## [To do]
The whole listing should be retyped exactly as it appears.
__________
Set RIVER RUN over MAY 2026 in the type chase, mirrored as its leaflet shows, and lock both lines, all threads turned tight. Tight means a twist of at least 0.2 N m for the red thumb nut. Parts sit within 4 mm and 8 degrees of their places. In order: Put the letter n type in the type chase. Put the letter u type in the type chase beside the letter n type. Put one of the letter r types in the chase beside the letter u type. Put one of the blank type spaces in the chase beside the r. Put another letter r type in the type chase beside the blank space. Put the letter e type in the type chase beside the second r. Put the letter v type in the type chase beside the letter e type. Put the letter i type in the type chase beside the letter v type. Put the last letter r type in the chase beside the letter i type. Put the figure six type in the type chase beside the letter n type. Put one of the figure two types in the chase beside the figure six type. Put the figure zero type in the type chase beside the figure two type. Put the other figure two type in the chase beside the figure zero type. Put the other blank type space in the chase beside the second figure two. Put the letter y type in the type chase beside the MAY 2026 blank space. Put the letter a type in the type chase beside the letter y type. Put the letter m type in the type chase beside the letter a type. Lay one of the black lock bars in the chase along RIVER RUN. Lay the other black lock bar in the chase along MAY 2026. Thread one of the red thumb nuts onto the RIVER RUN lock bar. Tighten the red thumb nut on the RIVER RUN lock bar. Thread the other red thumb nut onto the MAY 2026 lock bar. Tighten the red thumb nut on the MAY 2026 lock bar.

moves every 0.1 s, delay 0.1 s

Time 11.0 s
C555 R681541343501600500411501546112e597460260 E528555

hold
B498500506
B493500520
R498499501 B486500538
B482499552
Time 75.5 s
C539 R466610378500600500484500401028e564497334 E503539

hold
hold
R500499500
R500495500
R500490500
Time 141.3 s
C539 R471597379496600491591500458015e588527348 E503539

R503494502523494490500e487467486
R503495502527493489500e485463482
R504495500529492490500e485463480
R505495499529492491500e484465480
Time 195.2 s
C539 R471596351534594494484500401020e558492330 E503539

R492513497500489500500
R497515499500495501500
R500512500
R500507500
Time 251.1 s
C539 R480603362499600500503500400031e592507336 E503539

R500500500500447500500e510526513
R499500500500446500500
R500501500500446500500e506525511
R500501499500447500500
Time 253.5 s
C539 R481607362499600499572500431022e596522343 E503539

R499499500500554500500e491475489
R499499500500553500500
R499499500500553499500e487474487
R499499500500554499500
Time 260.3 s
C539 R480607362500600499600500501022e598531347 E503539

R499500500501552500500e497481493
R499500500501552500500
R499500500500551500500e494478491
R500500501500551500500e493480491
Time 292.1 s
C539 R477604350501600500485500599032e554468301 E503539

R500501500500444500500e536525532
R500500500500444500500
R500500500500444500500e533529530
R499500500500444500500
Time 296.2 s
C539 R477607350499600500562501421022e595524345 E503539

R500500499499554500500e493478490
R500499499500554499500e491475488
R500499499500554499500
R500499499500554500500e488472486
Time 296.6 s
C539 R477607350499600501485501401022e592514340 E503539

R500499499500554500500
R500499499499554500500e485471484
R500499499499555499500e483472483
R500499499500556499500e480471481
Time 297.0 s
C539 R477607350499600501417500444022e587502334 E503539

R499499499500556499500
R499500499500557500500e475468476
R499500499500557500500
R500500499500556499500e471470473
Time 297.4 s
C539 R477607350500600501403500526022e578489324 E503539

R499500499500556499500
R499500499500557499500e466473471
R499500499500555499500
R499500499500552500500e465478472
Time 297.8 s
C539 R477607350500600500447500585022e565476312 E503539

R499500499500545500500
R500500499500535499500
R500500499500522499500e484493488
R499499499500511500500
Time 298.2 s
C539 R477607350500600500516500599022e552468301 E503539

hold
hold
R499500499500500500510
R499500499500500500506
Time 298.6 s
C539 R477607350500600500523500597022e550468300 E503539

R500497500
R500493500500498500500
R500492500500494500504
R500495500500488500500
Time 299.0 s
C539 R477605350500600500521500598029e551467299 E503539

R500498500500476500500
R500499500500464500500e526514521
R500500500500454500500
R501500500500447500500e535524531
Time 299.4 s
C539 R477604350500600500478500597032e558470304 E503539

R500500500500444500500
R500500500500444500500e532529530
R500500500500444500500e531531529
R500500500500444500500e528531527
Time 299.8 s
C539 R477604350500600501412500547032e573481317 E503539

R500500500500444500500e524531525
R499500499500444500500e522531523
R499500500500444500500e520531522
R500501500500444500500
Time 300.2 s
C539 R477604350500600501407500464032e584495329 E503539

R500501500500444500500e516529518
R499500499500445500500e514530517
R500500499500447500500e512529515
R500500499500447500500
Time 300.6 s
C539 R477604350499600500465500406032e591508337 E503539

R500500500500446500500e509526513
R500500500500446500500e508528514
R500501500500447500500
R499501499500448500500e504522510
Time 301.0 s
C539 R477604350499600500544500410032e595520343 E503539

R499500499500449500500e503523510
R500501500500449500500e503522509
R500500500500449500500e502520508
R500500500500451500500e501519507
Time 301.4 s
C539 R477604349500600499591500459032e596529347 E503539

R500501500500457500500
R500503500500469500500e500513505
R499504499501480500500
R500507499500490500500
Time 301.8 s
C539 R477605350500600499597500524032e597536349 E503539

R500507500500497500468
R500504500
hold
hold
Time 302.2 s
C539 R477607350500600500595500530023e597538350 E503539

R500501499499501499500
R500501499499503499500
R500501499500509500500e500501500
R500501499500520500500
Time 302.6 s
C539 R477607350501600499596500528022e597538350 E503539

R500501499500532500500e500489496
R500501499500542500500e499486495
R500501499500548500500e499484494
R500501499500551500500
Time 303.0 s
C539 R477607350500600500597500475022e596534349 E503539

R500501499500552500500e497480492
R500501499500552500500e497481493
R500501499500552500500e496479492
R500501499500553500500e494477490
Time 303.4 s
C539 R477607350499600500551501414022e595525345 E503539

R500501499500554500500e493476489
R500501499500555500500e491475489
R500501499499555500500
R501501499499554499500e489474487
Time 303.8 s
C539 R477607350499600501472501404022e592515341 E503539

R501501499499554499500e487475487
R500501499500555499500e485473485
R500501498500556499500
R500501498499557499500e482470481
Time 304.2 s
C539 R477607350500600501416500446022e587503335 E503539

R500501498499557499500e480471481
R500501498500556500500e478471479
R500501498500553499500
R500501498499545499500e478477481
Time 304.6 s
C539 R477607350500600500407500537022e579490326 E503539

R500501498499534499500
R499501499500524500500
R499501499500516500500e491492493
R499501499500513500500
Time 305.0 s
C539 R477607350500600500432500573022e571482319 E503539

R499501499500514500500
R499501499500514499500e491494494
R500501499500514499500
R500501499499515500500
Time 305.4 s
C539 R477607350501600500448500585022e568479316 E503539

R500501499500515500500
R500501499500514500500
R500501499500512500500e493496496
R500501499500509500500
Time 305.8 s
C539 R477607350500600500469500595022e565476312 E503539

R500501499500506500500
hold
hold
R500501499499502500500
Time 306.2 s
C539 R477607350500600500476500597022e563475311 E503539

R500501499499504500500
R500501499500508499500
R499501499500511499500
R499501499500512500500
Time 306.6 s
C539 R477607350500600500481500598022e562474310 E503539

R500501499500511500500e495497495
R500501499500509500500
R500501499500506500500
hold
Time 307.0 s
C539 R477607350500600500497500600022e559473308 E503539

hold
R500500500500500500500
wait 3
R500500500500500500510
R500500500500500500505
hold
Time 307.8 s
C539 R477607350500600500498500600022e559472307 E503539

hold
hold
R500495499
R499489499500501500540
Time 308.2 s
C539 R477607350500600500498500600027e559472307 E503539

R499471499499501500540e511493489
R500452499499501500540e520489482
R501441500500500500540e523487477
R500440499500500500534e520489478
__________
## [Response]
Set RIVER RUN over MAY 2026 in the type chase, mirrored as its leaflet shows, and lock both lines, all threads turned tight. Tight means a twist of at least 0.2 N m for the red thumb nut. Parts sit within 4 mm and 8 degrees of their places. In order: Put the letter n type in the type chase. Put the letter u type in the type chase beside the letter n type. Put one of the letter r types in the chase beside the letter u type. Put one of the blank type spaces in the chase beside the r. Put another letter r type in the type chase beside the blank space. Put the letter e type in the type chase beside the second r. Put the letter v type in the type chase beside the letter e type. Put the letter i type in the type chase beside the letter v type. Put the last letter r type in the chase beside the letter i type. Put the figure six type in the type chase beside the letter n type. Put one of the figure two types in the chase beside the figure six type. Put the figure zero type in the type chase beside the figure two type. Put the other figure two type in the chase beside the figure zero type. Put the other blank type space in the chase beside the second figure two. Put the letter y type in the type chase beside the MAY 2026 blank space. Put the letter a type in the type chase beside the letter y type. Put the letter m type in the type chase beside the letter a type. Lay one of the black lock bars in the chase along RIVER RUN. Lay the other black lock bar in the chase along MAY 2026. Thread one of the red thumb nuts onto the RIVER RUN lock bar. Tighten the red thumb nut on the RIVER RUN lock bar. Thread the other red thumb nut onto the MAY 2026 lock bar. Tighten the red thumb nut on the MAY 2026 lock bar.

moves every 0.1 s, delay 0.1 s

Time 11.0 s
C555 R681541343501600500411501546112e597460260 E528555

hold
B498500506
B493500520
R498499501 B486500538
B482499552
Time 75.5 s
C539 R466610378500600500484500401028e564497334 E503539

hold
hold
R500499500
R500495500
R500490500
Time 141.3 s
C539 R471597379496600491591500458015e588527348 E503539

R503494502523494490500e487467486
R503495502527493489500e485463482
R504495500529492490500e485463480
R505495499529492491500e484465480
Time 195.2 s
C539 R471596351534594494484500401020e558492330 E503539

R492513497500489500500
R497515499500495501500
R500512500
R500507500
Time 251.1 s
C539 R480603362499600500503500400031e592507336 E503539

R500500500500447500500e510526513
R499500500500446500500
R500501500500446500500e506525511
R500501499500447500500
Time 253.5 s
C539 R481607362499600499572500431022e596522343 E503539

R499499500500554500500e491475489
R499499500500553500500
R499499500500553499500e487474487
R499499500500554499500
Time 260.3 s
C539 R480607362500600499600500501022e598531347 E503539

R499500500501552500500e497481493
R499500500501552500500
R499500500500551500500e494478491
R500500501500551500500e493480491
Time 292.1 s
C539 R477604350501600500485500599032e554468301 E503539

R500501500500444500500e536525532
R500500500500444500500
R500500500500444500500e533529530
R499500500500444500500
Time 296.2 s
C539 R477607350499600500562501421022e595524345 E503539

R500500499499554500500e493478490
R500499499500554499500e491475488
R500499499500554499500
R500499499500554500500e488472486
Time 296.6 s
C539 R477607350499600501485501401022e592514340 E503539

R500499499500554500500
R500499499499554500500e485471484
R500499499499555499500e483472483
R500499499500556499500e480471481
Time 297.0 s
C539 R477607350499600501417500444022e587502334 E503539

R499499499500556499500
R499500499500557500500e475468476
R499500499500557500500
R500500499500556499500e471470473
Time 297.4 s
C539 R477607350500600501403500526022e578489324 E503539

R499500499500556499500
R499500499500557499500e466473471
R499500499500555499500
R499500499500552500500e465478472
Time 297.8 s
C539 R477607350500600500447500585022e565476312 E503539

R499500499500545500500
R500500499500535499500
R500500499500522499500e484493488
R499499499500511500500
Time 298.2 s
C539 R477607350500600500516500599022e552468301 E503539

hold
hold
R499500499500500500510
R499500499500500500506
Time 298.6 s
C539 R477607350500600500523500597022e550468300 E503539

R500497500
R500493500500498500500
R500492500500494500504
R500495500500488500500
Time 299.0 s
C539 R477605350500600500521500598029e551467299 E503539

R500498500500476500500
R500499500500464500500e526514521
R500500500500454500500
R501500500500447500500e535524531
Time 299.4 s
C539 R477604350500600500478500597032e558470304 E503539

R500500500500444500500
R500500500500444500500e532529530
R500500500500444500500e531531529
R500500500500444500500e528531527
Time 299.8 s
C539 R477604350500600501412500547032e573481317 E503539

R500500500500444500500e524531525
R499500499500444500500e522531523
R499500500500444500500e520531522
R500501500500444500500
Time 300.2 s
C539 R477604350500600501407500464032e584495329 E503539

R500501500500444500500e516529518
R499500499500445500500e514530517
R500500499500447500500e512529515
R500500499500447500500
Time 300.6 s
C539 R477604350499600500465500406032e591508337 E503539

R500500500500446500500e509526513
R500500500500446500500e508528514
R500501500500447500500
R499501499500448500500e504522510
Time 301.0 s
C539 R477604350499600500544500410032e595520343 E503539

R499500499500449500500e503523510
R500501500500449500500e503522509
R500500500500449500500e502520508
R500500500500451500500e501519507
Time 301.4 s
C539 R477604349500600499591500459032e596529347 E503539

R500501500500457500500
R500503500500469500500e500513505
R499504499501480500500
R500507499500490500500
Time 301.8 s
C539 R477605350500600499597500524032e597536349 E503539

R500507500500497500468
R500504500
hold
hold
Time 302.2 s
C539 R477607350500600500595500530023e597538350 E503539

R500501499499501499500
R500501499499503499500
R500501499500509500500e500501500
R500501499500520500500
Time 302.6 s
C539 R477607350501600499596500528022e597538350 E503539

R500501499500532500500e500489496
R500501499500542500500e499486495
R500501499500548500500e499484494
R500501499500551500500
Time 303.0 s
C539 R477607350500600500597500475022e596534349 E503539

R500501499500552500500e497480492
R500501499500552500500e497481493
R500501499500552500500e496479492
R500501499500553500500e494477490
Time 303.4 s
C539 R477607350499600500551501414022e595525345 E503539

R500501499500554500500e493476489
R500501499500555500500e491475489
R500501499499555500500
R501501499499554499500e489474487
Time 303.8 s
C539 R477607350499600501472501404022e592515341 E503539

R501501499499554499500e487475487
R500501499500555499500e485473485
R500501498500556499500
R500501498499557499500e482470481
Time 304.2 s
C539 R477607350500600501416500446022e587503335 E503539

R500501498499557499500e480471481
R500501498500556500500e478471479
R500501498500553499500
R500501498499545499500e478477481
Time 304.6 s
C539 R477607350500600500407500537022e579490326 E503539

R500501498499534499500
R499501499500524500500
R499501499500516500500e491492493
R499501499500513500500
Time 305.0 s
C539 R477607350500600500432500573022e571482319 E503539

R499501499500514500500
R499501499500514499500e491494494
R500501499500514499500
R500501499499515500500
Time 305.4 s
C539 R477607350501600500448500585022e568479316 E503539

R500501499500515500500
R500501499500514500500
R500501499500512500500e493496496
R500501499500509500500
Time 305.8 s
C539 R477607350500600500469500595022e565476312 E503539

R500501499500506500500
hold
hold
R500501499499502500500
Time 306.2 s
C539 R477607350500600500476500597022e563475311 E503539

R500501499499504500500
R500501499500508499500
R499501499500511499500
R499501499500512500500
Time 306.6 s
C539 R477607350500600500481500598022e562474310 E503539

R500501499500511500500e495497495
R500501499500509500500
R500501499500506500500
hold
Time 307.0 s
C539 R477607350500600500497500600022e559473308 E503539

hold
R500500500500500500500
wait 3
R500500500500500500510
R500500500500500500505
hold
Time 307.8 s
C539 R477607350500600500498500600022e559472307 E503539

hold
hold
R500495499
R499489499500501500540
Time 308.2 s
C539 R477607350500600500498500600027e559472307 E503539

R499471499499501500540e511493489
R500452499499501500540e520489482
R501441500500500500540e523487477
R500440499500500500534e520489478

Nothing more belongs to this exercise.